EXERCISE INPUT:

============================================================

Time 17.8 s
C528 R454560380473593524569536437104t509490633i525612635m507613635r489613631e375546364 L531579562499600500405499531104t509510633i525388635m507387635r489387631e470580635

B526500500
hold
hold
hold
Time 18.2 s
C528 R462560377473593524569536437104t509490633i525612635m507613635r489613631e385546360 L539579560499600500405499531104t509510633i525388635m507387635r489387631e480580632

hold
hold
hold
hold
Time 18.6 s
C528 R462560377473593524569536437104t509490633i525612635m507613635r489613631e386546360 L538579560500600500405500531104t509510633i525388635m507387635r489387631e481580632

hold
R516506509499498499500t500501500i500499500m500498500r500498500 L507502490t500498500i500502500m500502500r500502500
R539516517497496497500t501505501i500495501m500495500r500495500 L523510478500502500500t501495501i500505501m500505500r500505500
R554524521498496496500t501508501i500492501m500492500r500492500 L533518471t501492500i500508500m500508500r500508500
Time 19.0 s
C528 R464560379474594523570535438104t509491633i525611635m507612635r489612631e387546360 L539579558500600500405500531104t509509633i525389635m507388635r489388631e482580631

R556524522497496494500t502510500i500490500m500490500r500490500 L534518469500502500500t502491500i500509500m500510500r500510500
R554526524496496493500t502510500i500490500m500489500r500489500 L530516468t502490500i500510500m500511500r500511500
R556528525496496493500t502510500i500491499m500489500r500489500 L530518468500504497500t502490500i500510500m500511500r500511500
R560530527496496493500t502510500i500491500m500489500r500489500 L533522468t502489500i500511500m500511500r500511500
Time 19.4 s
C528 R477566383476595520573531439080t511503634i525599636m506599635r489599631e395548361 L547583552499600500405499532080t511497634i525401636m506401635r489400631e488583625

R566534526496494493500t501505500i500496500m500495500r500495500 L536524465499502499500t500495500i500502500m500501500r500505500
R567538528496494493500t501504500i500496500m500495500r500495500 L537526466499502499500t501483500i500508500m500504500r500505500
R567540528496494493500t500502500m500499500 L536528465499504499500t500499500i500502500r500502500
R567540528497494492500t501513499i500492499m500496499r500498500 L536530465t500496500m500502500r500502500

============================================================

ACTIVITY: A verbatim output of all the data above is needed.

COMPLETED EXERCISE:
Time 17.8 s
C528 R454560380473593524569536437104t509490633i525612635m507613635r489613631e375546364 L531579562499600500405499531104t509510633i525388635m507387635r489387631e470580635

B526500500
hold
hold
hold
Time 18.2 s
C528 R462560377473593524569536437104t509490633i525612635m507613635r489613631e385546360 L539579560499600500405499531104t509510633i525388635m507387635r489387631e480580632

hold
hold
hold
hold
Time 18.6 s
C528 R462560377473593524569536437104t509490633i525612635m507613635r489613631e386546360 L538579560500600500405500531104t509510633i525388635m507387635r489387631e481580632

hold
R516506509499498499500t500501500i500499500m500498500r500498500 L507502490t500498500i500502500m500502500r500502500
R539516517497496497500t501505501i500495501m500495500r500495500 L523510478500502500500t501495501i500505501m500505500r500505500
R554524521498496496500t501508501i500492501m500492500r500492500 L533518471t501492500i500508500m500508500r500508500
Time 19.0 s
C528 R464560379474594523570535438104t509491633i525611635m507612635r489612631e387546360 L539579558500600500405500531104t509509633i525389635m507388635r489388631e482580631

R556524522497496494500t502510500i500490500m500490500r500490500 L534518469500502500500t502491500i500509500m500510500r500510500
R554526524496496493500t502510500i500490500m500489500r500489500 L530516468t502490500i500510500m500511500r500511500
R556528525496496493500t502510500i500491499m500489500r500489500 L530518468500504497500t502490500i500510500m500511500r500511500
R560530527496496493500t502510500i500491500m500489500r500489500 L533522468t502489500i500511500m500511500r500511500
Time 19.4 s
C528 R477566383476595520573531439080t511503634i525599636m506599635r489599631e395548361 L547583552499600500405499532080t511497634i525401636m506401635r489400631e488583625

R566534526496494493500t501505500i500496500m500495500r500495500 L536524465499502499500t500495500i500502500m500501500r500505500
R567538528496494493500t501504500i500496500m500495500r500495500 L537526466499502499500t501483500i500508500m500504500r500505500
R567540528496494493500t500502500m500499500 L536528465499504499500t500499500i500502500r500502500
R567540528497494492500t501513499i500492499m500496499r500498500 L536530465t500496500m500502500r500502500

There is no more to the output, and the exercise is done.